Syllabus

Educational Objectives

This is a graduate-level course on the internals of database management systems. This course has a heavy emphasis on programming projects. There is also readings assigned for each class and a final exam. Upon successful completion of this course, the student should be able to:

  • Understand the state-of-the-art in implementation and design of single-node database management systems.
  • Interpret and critically analyze research papers on solving problems with data intensive workloads and applications.
  • Apply database concepts to solve high-velocity and high-volume data problems.
  • Be familiar with modern database system coding practices.
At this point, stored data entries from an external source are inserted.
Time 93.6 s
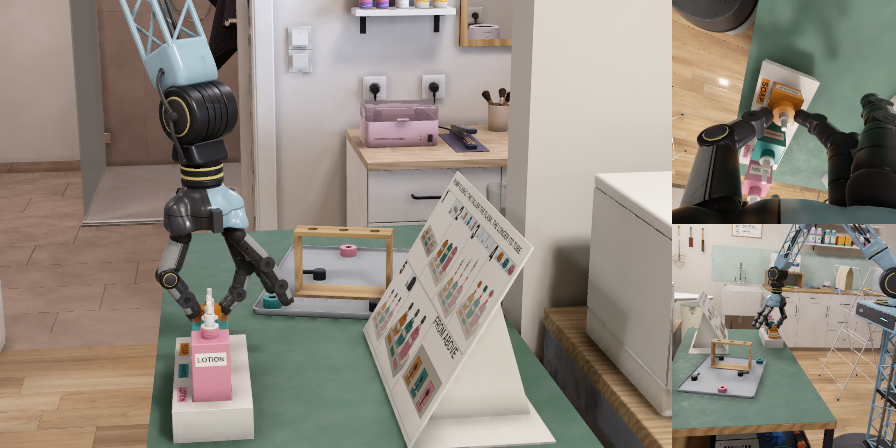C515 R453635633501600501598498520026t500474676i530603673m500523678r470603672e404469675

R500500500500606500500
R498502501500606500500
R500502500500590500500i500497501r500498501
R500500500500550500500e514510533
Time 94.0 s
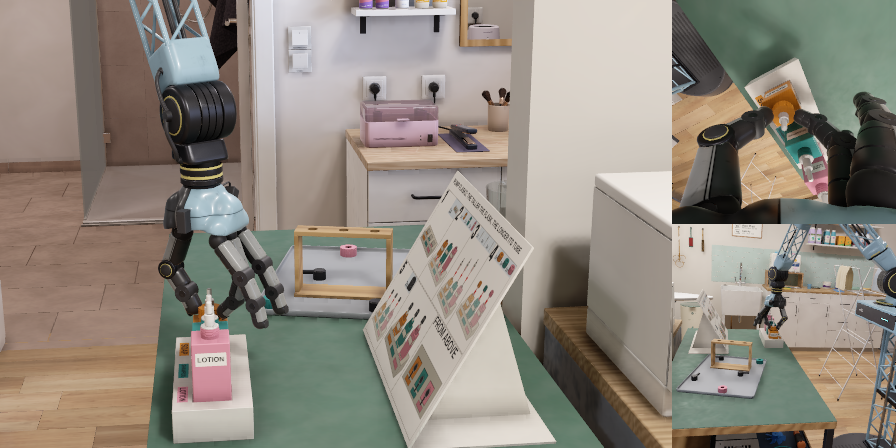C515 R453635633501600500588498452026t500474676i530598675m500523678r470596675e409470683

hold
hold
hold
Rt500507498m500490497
All programming projects will be completed in the Peloton database management system.

Grading Scheme

The final grade for the course will be based on the following weights:

Reading Assignments & Reviews

For each class, there is set of assigned readings. Each student is required to turn in a one paragraph synopsis of the mandatory paper (denoted by the symbol on the course schedule). Students are encouraged to peruse the supplemental readings to enhance their knowledge about a particular, but this not required and these papers will not be covered in the final exam. Students are allowed to miss reading review submissions for four classes during the semester. Late submissions will not be accepted without prior approval from the instructor.

Each review must include the following information:

  • An overview of the main idea and contributions (Two sentences).
  • What system was used in the implementation (One sentence).
  • The workloads that they used for their evaluation (One sentence).

Students will submit their synopsis using this Google Form before class begins. Late submissions will not be accepted.

WARNING: These reading reviews must be your own writing. You may not copy from the papers or other sources that you find on the web. Plagiarism will not be tolerated. See CMU's Policy on Academic Integrity for additional information.

Programming Project #1 — Hash Join Operator

The first programming assignment is to implement an in-memory hash join. This is a single-person project that will be completed individually (i.e., no groups). Students will be provided with instructions on what files to modify in the DBMS and test cases to evaluate their implementation. Grading will be based on both correctness and performance.

Programming Project #2 — Concurrent Index

Students will organize into groups of three and implement a thread-safe, concurrent balanced tree index. Once again students will be provided with instructions on what files to modify in the DBMS and test cases to evaluate their implementation. Grading will be based on both correctness and performance.

Programming Project #3 — Group Project

The main component of this course will be the final group project. Students will organize into groups and choose to implement a project that is (1) relevant to the materials discussed in class, (2) requires a significant programming effort from all team members, and (3) unique (i.e., two groups may not choose the same project topic). The projects will vary in both scope and topic, but they must satisfy this criteria. We will discuss this more in depth during class, though students are encouraged to begin to think about projects that interest them early on. If a group is unable to come up with their own project idea, the instructor will provide suggestions on interesting topics.

Final Exam

There will be a written exam in the last class at the end of the semester. The exam will be long-from questions based on the mandatory readings and topics discussed in class. It will be closed notes.

It's going to be raw, son.

Extra Credit

The Carnegie Mellon Database Research Group is writing an on-line encyclopedia of database management systems (both commericial and academic). Each student can earn extra credit if they write an article for one DBMS. The article must be high-quality with proper citations and attributions.